Plus loin, les rues du centre-ville sont quasi désertes et de nombreux bureaux de tabac de la Strassburger Strasse vides. « Avant, je faisais 200 à 300 clients par jour. Maintenant, c’est moins de 80 », détaille une tenancière, sans trop se plaindre. « Les clients me prennent davantage de marchandise quand ils viennent. » Histoire de dépanner les amis ou de revenir moins souvent.

Dans les rues de Kehl, en Allemagne, ce mardi matin.
Dans les rues de Kehl, en Allemagne, ce mardi matin. - T. Gagnepain / 20 Minutes

Danilla et Renée ne le cachent pas, elles sont aussi venues pour ces fameuses cigarettes « moins chères ». Mais pas que. « C’était pour sortir un peu aussi ! Depuis le début du reconfinement, ça doit être la troisième fois que je mets le nez dehors », avoue l’une des deux septuagénaires, des sacs de shopping à la main. L’une comme l’autre ne sont pas sûres d’être dans leur bon droit. Mais tant pis ! « Si on se fait arrêter par les flics, on leur dira la vérité. »

« Des policiers allemands arrêtaient quelques voitures »

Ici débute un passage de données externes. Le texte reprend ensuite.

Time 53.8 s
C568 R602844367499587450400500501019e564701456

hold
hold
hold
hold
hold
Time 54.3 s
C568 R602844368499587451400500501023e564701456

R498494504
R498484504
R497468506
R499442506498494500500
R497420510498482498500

Karim, lui, a déjà son argument tout trouvé. « J’habite à Aristide-Briand, c’est tout près d’ici », s’amuse le jeune homme, pas trop inquiet à l’idée de retraverser le Rhin. « A l’aller, des policiers allemands arrêtaient quelques voitures, surtout leurs compatriotes je crois. Moi, j’ai ralenti, ils m’ont regardé et m’ont fait signe de passer. Côté français, il n’y avait personne. C’est tranquille ! »

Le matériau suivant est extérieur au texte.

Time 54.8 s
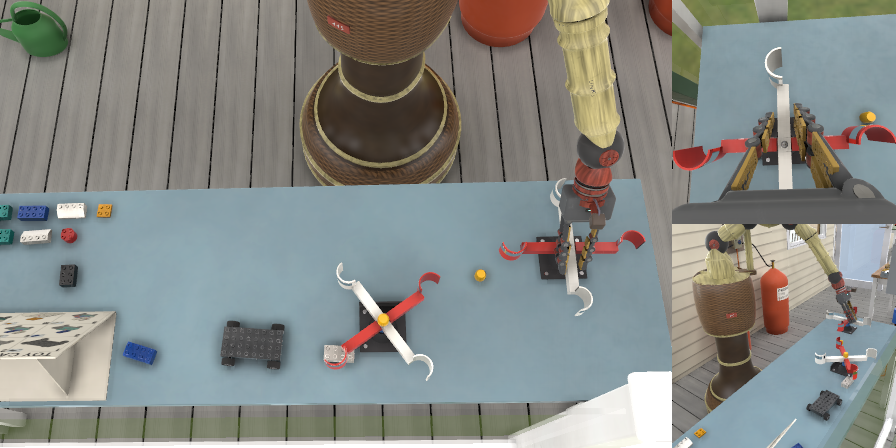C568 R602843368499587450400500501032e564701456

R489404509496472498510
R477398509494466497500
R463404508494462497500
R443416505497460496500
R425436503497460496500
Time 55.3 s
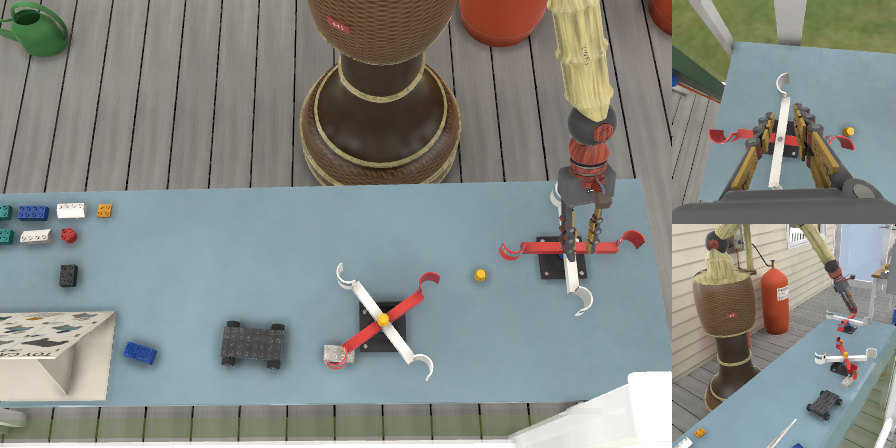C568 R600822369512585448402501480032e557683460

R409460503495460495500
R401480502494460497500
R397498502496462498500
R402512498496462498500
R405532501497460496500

Tellement que de nombreux Strasbourgeois, ou Alsaciens, sont venus en balade, le week-end dernier à Kehl. « Ils ne devaient pas tous habiter à moins d’un kilomètre », sourit une habitante de la ville allemande, pas rancunière. Dans le Bade-Wurtemberg, le taux d’incidence était de 133 cas positif au Covid-19 sur 100.000 habitants. Contre près du double dans le Bas-Rhin (259) le même jour.